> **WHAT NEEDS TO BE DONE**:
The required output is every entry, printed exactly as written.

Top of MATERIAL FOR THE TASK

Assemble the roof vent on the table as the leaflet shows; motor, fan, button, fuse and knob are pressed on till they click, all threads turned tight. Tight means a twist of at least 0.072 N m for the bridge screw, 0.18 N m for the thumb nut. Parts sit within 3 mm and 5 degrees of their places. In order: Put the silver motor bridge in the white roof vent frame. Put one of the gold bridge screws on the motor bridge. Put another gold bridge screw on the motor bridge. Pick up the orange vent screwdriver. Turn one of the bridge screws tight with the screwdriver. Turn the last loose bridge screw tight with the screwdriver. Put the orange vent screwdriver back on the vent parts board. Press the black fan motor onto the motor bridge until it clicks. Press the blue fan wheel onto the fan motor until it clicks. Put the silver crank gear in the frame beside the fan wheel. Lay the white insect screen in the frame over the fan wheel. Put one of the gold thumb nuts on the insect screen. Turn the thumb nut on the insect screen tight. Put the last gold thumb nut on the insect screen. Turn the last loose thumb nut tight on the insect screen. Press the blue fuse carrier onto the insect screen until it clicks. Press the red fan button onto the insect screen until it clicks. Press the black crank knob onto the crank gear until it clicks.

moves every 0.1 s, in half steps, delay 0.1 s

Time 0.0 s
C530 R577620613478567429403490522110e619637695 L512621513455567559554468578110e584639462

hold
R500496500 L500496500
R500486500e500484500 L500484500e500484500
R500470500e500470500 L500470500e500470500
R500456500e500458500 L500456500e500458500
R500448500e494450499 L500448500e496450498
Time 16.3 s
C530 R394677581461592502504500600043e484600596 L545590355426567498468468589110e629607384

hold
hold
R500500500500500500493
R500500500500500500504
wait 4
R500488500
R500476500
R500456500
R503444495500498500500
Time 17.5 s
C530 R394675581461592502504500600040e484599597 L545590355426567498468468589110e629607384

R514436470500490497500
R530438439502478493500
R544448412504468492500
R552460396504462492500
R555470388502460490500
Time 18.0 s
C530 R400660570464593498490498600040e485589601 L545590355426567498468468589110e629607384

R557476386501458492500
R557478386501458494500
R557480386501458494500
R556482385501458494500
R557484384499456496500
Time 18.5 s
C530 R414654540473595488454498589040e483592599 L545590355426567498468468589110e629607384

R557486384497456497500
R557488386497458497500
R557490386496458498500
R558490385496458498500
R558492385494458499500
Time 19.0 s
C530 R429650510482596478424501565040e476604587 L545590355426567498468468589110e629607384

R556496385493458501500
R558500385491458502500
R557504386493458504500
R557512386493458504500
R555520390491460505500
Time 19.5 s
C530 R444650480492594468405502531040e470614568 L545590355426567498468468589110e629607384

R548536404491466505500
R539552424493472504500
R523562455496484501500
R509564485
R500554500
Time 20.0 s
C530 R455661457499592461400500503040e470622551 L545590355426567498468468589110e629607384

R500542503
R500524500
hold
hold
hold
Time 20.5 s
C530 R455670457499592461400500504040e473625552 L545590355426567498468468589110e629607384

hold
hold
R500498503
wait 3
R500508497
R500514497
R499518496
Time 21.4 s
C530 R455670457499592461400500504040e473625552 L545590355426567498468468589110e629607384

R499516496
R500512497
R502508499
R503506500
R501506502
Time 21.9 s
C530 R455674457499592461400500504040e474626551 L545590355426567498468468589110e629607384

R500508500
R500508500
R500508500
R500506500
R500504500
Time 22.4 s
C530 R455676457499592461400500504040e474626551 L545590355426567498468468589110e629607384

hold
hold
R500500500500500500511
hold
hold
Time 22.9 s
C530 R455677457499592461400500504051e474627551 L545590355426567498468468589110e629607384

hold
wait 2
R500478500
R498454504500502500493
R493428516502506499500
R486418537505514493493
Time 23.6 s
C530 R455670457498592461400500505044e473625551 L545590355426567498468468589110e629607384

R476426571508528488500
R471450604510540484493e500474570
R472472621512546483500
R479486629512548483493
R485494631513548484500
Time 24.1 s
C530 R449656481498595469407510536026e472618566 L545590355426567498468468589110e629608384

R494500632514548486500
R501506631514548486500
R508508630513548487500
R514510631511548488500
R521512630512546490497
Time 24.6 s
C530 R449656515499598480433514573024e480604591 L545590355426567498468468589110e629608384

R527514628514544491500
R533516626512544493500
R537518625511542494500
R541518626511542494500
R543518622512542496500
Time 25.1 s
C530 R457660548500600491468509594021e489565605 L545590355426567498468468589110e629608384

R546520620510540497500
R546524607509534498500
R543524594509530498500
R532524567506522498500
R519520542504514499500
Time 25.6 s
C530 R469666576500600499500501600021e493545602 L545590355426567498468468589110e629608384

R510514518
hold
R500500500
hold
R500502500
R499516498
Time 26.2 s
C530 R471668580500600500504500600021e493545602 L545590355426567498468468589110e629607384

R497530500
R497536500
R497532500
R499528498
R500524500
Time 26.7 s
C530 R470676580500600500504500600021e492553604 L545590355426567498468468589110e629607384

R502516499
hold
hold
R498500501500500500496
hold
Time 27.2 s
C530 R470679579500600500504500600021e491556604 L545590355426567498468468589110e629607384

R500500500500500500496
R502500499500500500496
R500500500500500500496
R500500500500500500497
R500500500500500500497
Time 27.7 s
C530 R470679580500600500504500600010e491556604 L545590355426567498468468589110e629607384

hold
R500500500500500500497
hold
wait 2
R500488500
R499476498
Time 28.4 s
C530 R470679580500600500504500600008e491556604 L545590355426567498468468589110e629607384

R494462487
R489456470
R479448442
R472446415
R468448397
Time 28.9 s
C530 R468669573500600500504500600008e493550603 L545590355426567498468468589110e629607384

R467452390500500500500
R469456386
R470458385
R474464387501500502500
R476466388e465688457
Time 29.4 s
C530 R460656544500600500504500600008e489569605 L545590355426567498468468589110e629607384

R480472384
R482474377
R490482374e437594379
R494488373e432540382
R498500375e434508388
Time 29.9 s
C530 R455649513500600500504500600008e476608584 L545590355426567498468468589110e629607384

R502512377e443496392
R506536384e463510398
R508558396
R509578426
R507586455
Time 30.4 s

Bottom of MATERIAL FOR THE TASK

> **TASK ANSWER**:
Assemble the roof vent on the table as the leaflet shows; motor, fan, button, fuse and knob are pressed on till they click, all threads turned tight. Tight means a twist of at least 0.072 N m for the bridge screw, 0.18 N m for the thumb nut. Parts sit within 3 mm and 5 degrees of their places. In order: Put the silver motor bridge in the white roof vent frame. Put one of the gold bridge screws on the motor bridge. Put another gold bridge screw on the motor bridge. Pick up the orange vent screwdriver. Turn one of the bridge screws tight with the screwdriver. Turn the last loose bridge screw tight with the screwdriver. Put the orange vent screwdriver back on the vent parts board. Press the black fan motor onto the motor bridge until it clicks. Press the blue fan wheel onto the fan motor until it clicks. Put the silver crank gear in the frame beside the fan wheel. Lay the white insect screen in the frame over the fan wheel. Put one of the gold thumb nuts on the insect screen. Turn the thumb nut on the insect screen tight. Put the last gold thumb nut on the insect screen. Turn the last loose thumb nut tight on the insect screen. Press the blue fuse carrier onto the insect screen until it clicks. Press the red fan button onto the insect screen until it clicks. Press the black crank knob onto the crank gear until it clicks.

moves every 0.1 s, in half steps, delay 0.1 s

Time 0.0 s
C530 R577620613478567429403490522110e619637695 L512621513455567559554468578110e584639462

hold
R500496500 L500496500
R500486500e500484500 L500484500e500484500
R500470500e500470500 L500470500e500470500
R500456500e500458500 L500456500e500458500
R500448500e494450499 L500448500e496450498
Time 16.3 s
C530 R394677581461592502504500600043e484600596 L545590355426567498468468589110e629607384

hold
hold
R500500500500500500493
R500500500500500500504
wait 4
R500488500
R500476500
R500456500
R503444495500498500500
Time 17.5 s
C530 R394675581461592502504500600040e484599597 L545590355426567498468468589110e629607384

R514436470500490497500
R530438439502478493500
R544448412504468492500
R552460396504462492500
R555470388502460490500
Time 18.0 s
C530 R400660570464593498490498600040e485589601 L545590355426567498468468589110e629607384

R557476386501458492500
R557478386501458494500
R557480386501458494500
R556482385501458494500
R557484384499456496500
Time 18.5 s
C530 R414654540473595488454498589040e483592599 L545590355426567498468468589110e629607384

R557486384497456497500
R557488386497458497500
R557490386496458498500
R558490385496458498500
R558492385494458499500
Time 19.0 s
C530 R429650510482596478424501565040e476604587 L545590355426567498468468589110e629607384

R556496385493458501500
R558500385491458502500
R557504386493458504500
R557512386493458504500
R555520390491460505500
Time 19.5 s
C530 R444650480492594468405502531040e470614568 L545590355426567498468468589110e629607384

R548536404491466505500
R539552424493472504500
R523562455496484501500
R509564485
R500554500
Time 20.0 s
C530 R455661457499592461400500503040e470622551 L545590355426567498468468589110e629607384

R500542503
R500524500
hold
hold
hold
Time 20.5 s
C530 R455670457499592461400500504040e473625552 L545590355426567498468468589110e629607384

hold
hold
R500498503
wait 3
R500508497
R500514497
R499518496
Time 21.4 s
C530 R455670457499592461400500504040e473625552 L545590355426567498468468589110e629607384

R499516496
R500512497
R502508499
R503506500
R501506502
Time 21.9 s
C530 R455674457499592461400500504040e474626551 L545590355426567498468468589110e629607384

R500508500
R500508500
R500508500
R500506500
R500504500
Time 22.4 s
C530 R455676457499592461400500504040e474626551 L545590355426567498468468589110e629607384

hold
hold
R500500500500500500511
hold
hold
Time 22.9 s
C530 R455677457499592461400500504051e474627551 L545590355426567498468468589110e629607384

hold
wait 2
R500478500
R498454504500502500493
R493428516502506499500
R486418537505514493493
Time 23.6 s
C530 R455670457498592461400500505044e473625551 L545590355426567498468468589110e629607384

R476426571508528488500
R471450604510540484493e500474570
R472472621512546483500
R479486629512548483493
R485494631513548484500
Time 24.1 s
C530 R449656481498595469407510536026e472618566 L545590355426567498468468589110e629608384

R494500632514548486500
R501506631514548486500
R508508630513548487500
R514510631511548488500
R521512630512546490497
Time 24.6 s
C530 R449656515499598480433514573024e480604591 L545590355426567498468468589110e629608384

R527514628514544491500
R533516626512544493500
R537518625511542494500
R541518626511542494500
R543518622512542496500
Time 25.1 s
C530 R457660548500600491468509594021e489565605 L545590355426567498468468589110e629608384

R546520620510540497500
R546524607509534498500
R543524594509530498500
R532524567506522498500
R519520542504514499500
Time 25.6 s
C530 R469666576500600499500501600021e493545602 L545590355426567498468468589110e629608384

R510514518
hold
R500500500
hold
R500502500
R499516498
Time 26.2 s
C530 R471668580500600500504500600021e493545602 L545590355426567498468468589110e629607384

R497530500
R497536500
R497532500
R499528498
R500524500
Time 26.7 s
C530 R470676580500600500504500600021e492553604 L545590355426567498468468589110e629607384

R502516499
hold
hold
R498500501500500500496
hold
Time 27.2 s
C530 R470679579500600500504500600021e491556604 L545590355426567498468468589110e629607384

R500500500500500500496
R502500499500500500496
R500500500500500500496
R500500500500500500497
R500500500500500500497
Time 27.7 s
C530 R470679580500600500504500600010e491556604 L545590355426567498468468589110e629607384

hold
R500500500500500500497
hold
wait 2
R500488500
R499476498
Time 28.4 s
C530 R470679580500600500504500600008e491556604 L545590355426567498468468589110e629607384

R494462487
R489456470
R479448442
R472446415
R468448397
Time 28.9 s
C530 R468669573500600500504500600008e493550603 L545590355426567498468468589110e629607384

R467452390500500500500
R469456386
R470458385
R474464387501500502500
R476466388e465688457
Time 29.4 s
C530 R460656544500600500504500600008e489569605 L545590355426567498468468589110e629607384

R480472384
R482474377
R490482374e437594379
R494488373e432540382
R498500375e434508388
Time 29.9 s
C530 R455649513500600500504500600008e476608584 L545590355426567498468468589110e629607384

R502512377e443496392
R506536384e463510398
R508558396
R509578426
R507586455
Time 30.4 s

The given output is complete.